Why Ahmadis Are Banned from Animal Sacrifice in Pakistan
With Eid-ul-Adha 2025 approaching on 7 June, Pakistan has intensified controls on the Ahmadi community—already declared non-Muslim in 1974. Punjab and Sindh police are handing out forced affidavits against Ahmadis that prohibit Eid prayers or qurbani even inside private homes. Any violation risks arrest or fines up to PKR 500,000. Human-rights monitors call it the most brazen Ahmadi persecution on Eid-ul-Adha in decades and a glaring test of religious freedom in Pakistan. Observers ask: “Can Canada block India from G7?” No—but in Pakistan the state can still block an entire sect from celebrating Islam’s holiest festival.
Pakistan’s Legal Maze—Article 20 vs. Ordinance XX
Pakistan’s constitution promises every citizen “the right to profess, practice and propagate religion.” Yet the same charter was amended in 1974 to brand Ahmadis non-Muslim, and Ordinance XX (1984) criminalises any Ahmadi act that “resembles” mainstream Islam. Sections 298-B/C of the Penal Code forbid them to say Salaam, recite the Quran in public, or perform Eid rituals. The Supreme Court insists Ahmadis may worship privately, but fresh Punjab police Ahmadi affidavits shred even that narrow space. Local authorities quote petitions from the Lahore High Court Bar Association, echoing pressure from Tehreek-e-Labbaik Pakistan extremism, to justify the Pakistan Eid animal sacrifice ban. Critics warn the state is weaponising law to erase the constitutional rights of Ahmadis, proving that Article 20 freedom of religion Pakistan is honored in breach, not spirit.
Societal Fallout—Tehreek-e-Labbaik, Police Raids, and Global Repercussions
On the ground, fear is palpable. In June 2024 alone, rights groups logged 36 arbitrary arrests—police raiding homes, seizing animals meant for sacrifice, and detaining worshippers mid-prayer. Hard-line clerics linked to Tehreek-e-Labbaik anti-Ahmadi actions publicly celebrate the clampdown, while social media hashtags cheer for harsher penalties. Meanwhile, the Human Rights Commission of Pakistan (HRCP) and Amnesty International decry “state-endorsed bigotry.” Foreign embassies quietly question Islamabad’s credibility whenever it argues for minority rights in South Asia or touts its UN commitments. Each affidavit forced on an Ahmadi deepens the perception that religious discrimination against Ahmadis peaks before Eid, shrinking Pakistan’s moral standing abroad just when it seeks debt relief and stronger trade ties.

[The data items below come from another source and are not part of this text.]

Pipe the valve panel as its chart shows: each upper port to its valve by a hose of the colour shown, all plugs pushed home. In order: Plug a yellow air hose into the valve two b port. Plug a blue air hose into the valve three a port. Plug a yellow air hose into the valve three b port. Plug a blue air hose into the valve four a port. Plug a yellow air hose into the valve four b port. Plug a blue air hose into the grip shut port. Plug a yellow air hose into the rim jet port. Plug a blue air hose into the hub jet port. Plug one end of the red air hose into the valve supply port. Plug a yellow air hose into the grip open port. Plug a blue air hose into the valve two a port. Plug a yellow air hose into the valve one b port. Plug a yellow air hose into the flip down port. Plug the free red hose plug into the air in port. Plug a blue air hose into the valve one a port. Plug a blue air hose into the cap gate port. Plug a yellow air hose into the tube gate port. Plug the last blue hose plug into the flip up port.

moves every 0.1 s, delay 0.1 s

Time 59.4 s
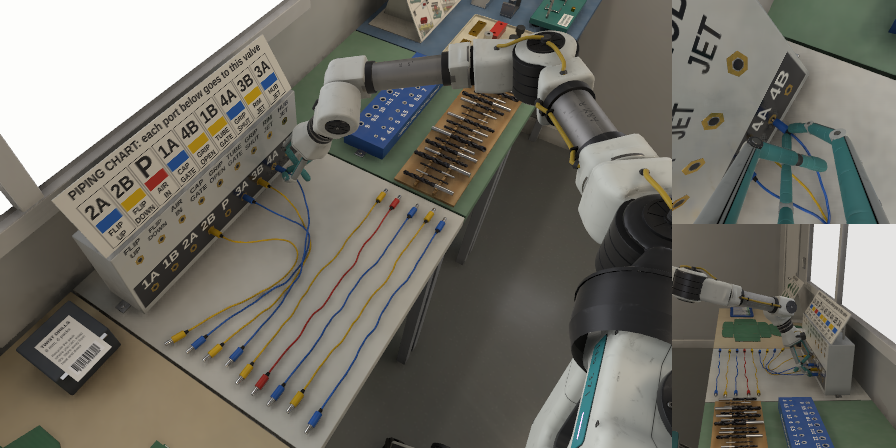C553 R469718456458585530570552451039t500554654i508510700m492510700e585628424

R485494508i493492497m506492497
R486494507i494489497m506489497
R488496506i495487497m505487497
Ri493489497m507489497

This crackdown brutally underscores how Ahmadi Muslim rights in Pakistan remain shackled by populist religio-politics: until power centres in Lahore, Islamabad, and Rawalpindi summon the will to uphold the constitution over mob pressure, every Eid will replay the same grim drama of forced affidavits, police raids, and silenced prayers—laying bare, yet again, a human-rights deficit that damages Pakistan’s credibility not abroad alone but, most tellingly, in its own backyard.